Here are some notes on Bott periodicity... taken from Milnor's excellent book Morse Theory.

He starts with O(n): the Lie group of orthogonal transformations of ℝⁿ. He lets Ω₁(𝑛) be the space of minimal geodesics from 1 to -1 in O(n). He then lets Ω₂(𝑛) be a space of minimal geodesics in Ω₁(𝑛), and so on.

By the end, he shows that Ω₈(n) is diffeomorphic to O(n/16), at least when n is a multiple of 16. So he's back where he started... roughly speaking.

(1/n)

First Milnor shows that Ω₁(𝑛) is the same as the space of 'complex structures' on ℝⁿ, meaning linear operators J: ℝⁿ → ℝⁿ with J² = −1. The basic idea is that any complex structure gives you a geodesic

g(t) = exp(Jt)

which goes from 1 when t = 0 to -1 when t = π. (Think rotations in the complex plane.)

(2/n)

Then Milnor lets Ω₂(n) be the space of minimal geodesics in Ω₁(𝑛) going from a chosen complex structure J₁ to -J₁. But he shows that Ω₂(n) is the same as the set of complex structures J₂ on ℝⁿ that anticommute with J₁:

J₁J₂ = -J₂J₁

The key is that

g(t) = J₁ exp(J₂t)

is a complex structure for each t∈ℝ iff J₁J₂ = -J₂J₁. And when this happens, g(t) is a minimal geodesic going from J₁ when t = 0 to -J₁ when t = π!

(3/n)

But a pair of anticommuting complex structures on ℝⁿ is the same as a 'quaternionic structure' on ℝⁿ: that is, a way to make the quaternions act ℍ as operators on ℝⁿ. The reason is that ℍ is the algebra freely generated by i, j such that i² = j² = -1 and ij = -ji.

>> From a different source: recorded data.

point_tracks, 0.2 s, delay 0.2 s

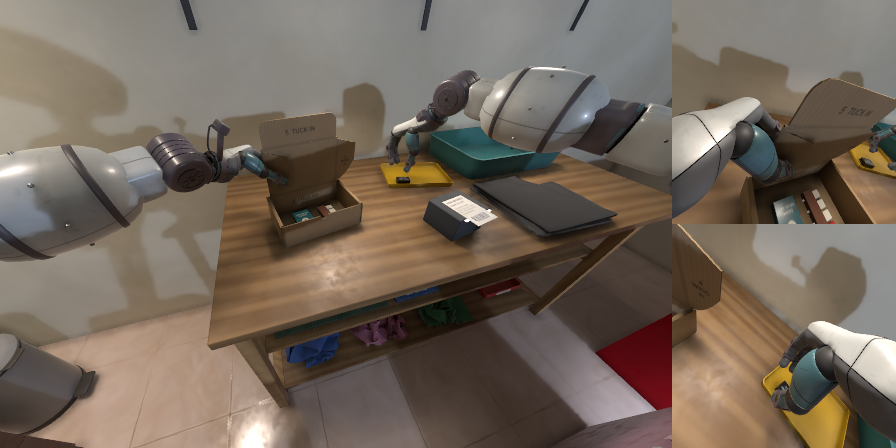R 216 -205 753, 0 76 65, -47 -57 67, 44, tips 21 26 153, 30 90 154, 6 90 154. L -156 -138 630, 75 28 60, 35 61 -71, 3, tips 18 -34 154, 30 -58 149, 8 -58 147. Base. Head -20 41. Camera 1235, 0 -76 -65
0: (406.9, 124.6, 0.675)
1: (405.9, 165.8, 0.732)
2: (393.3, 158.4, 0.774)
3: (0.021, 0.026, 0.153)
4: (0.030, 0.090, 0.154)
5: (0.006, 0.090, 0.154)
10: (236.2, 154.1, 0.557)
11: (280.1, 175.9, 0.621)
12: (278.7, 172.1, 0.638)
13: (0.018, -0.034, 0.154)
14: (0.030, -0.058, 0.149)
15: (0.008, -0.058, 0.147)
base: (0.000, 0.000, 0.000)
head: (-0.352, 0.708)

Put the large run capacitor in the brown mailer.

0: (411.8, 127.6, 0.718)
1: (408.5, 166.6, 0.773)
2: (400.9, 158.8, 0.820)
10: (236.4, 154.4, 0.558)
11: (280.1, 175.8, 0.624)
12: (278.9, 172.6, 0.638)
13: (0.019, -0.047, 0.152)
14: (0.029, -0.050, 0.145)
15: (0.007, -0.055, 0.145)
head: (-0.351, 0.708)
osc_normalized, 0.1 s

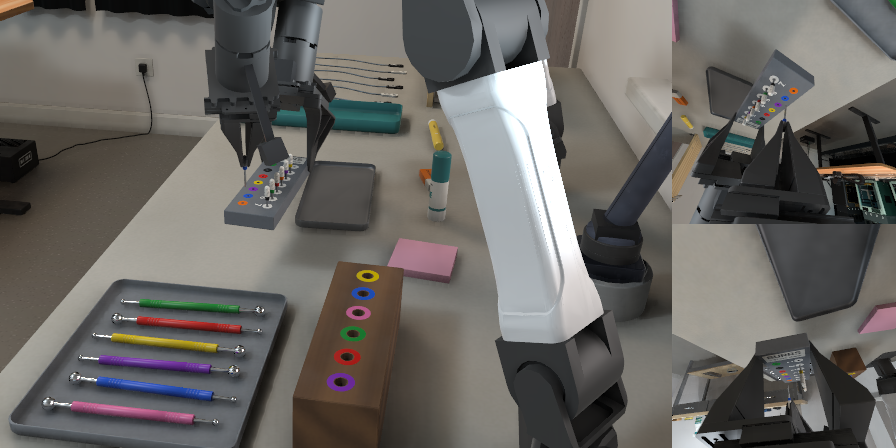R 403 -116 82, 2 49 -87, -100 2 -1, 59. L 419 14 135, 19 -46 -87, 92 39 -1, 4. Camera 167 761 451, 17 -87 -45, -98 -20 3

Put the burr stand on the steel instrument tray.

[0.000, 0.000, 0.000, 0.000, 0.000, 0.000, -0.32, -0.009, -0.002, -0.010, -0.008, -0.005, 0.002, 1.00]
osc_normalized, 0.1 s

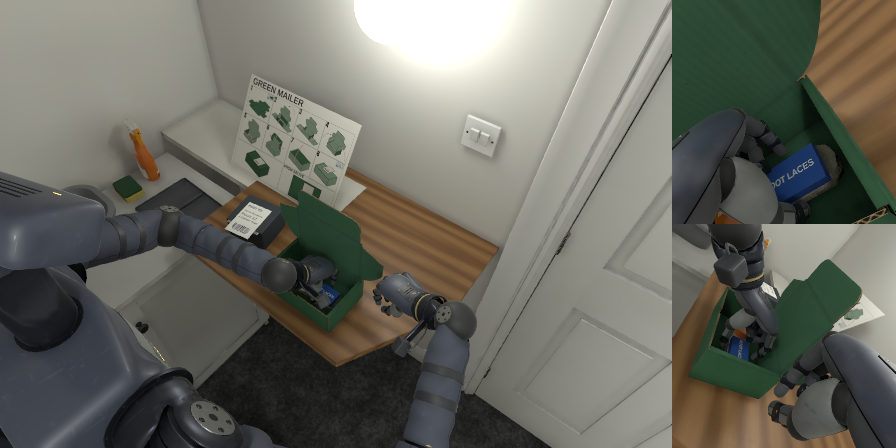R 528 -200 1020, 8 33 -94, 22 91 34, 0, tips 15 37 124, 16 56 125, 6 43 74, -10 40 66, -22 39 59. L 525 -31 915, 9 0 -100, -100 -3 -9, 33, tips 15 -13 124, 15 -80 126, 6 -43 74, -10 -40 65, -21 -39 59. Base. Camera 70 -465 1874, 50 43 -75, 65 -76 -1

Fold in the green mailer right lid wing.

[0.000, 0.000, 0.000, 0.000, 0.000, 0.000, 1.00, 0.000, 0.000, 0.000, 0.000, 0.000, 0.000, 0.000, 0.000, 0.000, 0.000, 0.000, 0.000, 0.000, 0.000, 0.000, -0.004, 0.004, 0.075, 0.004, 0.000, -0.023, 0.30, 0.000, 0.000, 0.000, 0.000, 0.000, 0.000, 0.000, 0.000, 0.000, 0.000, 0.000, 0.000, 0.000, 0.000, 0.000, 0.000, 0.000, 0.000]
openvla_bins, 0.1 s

So, Ω₂(n) is the space of 'quaternionic structures' on ℝⁿ.

Notice that ℝⁿ doesn't have any complex structures unless n is even! And it doesn't have any quaternionic structures unless n is a multiple of 4.

(4/n)

Keep going! Let Ω₃(n) be the space of minimal geodesics in Ω₂(n) going from some quaternionic structure (J₁,J₂) on ℝⁿ to the quaternionic structure (J₁,-J₂).

Surprise: Ω₃(n) is the same as the space of complex structures J₃ that anticommute with both J₁ and J₂!

Now, a triple of anticommuting complex structures on ℝⁿ is the same as an action of the Clifford algebra Cliff₃ on ℝⁿ. So Ω₃(n) is the space of Cliff₃ actions on ℝⁿ extending a chosen quaternionic structure on ℝⁿ.

(6/n)

We can keep doing this until the cows come home. But this will not let us see Bott periodicity.

Won't it? Even if we know the category of representations of Cliff₈ is equivalent to the category of representations of Cliff₀ = ℝ?

Anyway, Milnor goes in another direction, and describes Ω₃(n) in a seemingly different way, at least when n = 4k. It's the same as the space of all quaternionic subspaces of ℍᵏ.

But why? How is this connected to the Clifford algebra picture?

(7/n)

Say n = 4k and choose a quaternionic structure on ℝⁿ, so we can treat it as ℍᵏ.

Then we've seen Ω₃(n) is the space of Cliff₃ actions on ℍᵏ extending its quaternionic structure. But

Cliff₃ ≅ ℍ ⊕ ℍ

so such an action of Cliff₃ picks out a quaternionic subspace of ℍᵏ, namely the range of the idempotent (1,0) ∈ ℍ ⊕ ℍ.

So we can identify Ω₃(n) with the space of quaternionic subspaces of ℍᵏ when n = 4k. Nice!

(8/n)

Milnor points out that Ω₃(n), the space of all quaternionic subspaces of ℍᵏ where n = 4k, is not connected! Subspaces of different dimensions live in different components of Ω₃(n).

Which component should we use in the next step, when we'll define Ω₄(n) to be a space of minimal geodesics in Ω₃(n)? He picks the 'biggest' component, containing subspaces of dimension k/2.

For this k needs to be even. So now n needs to be a multiple of 8.

(9/n)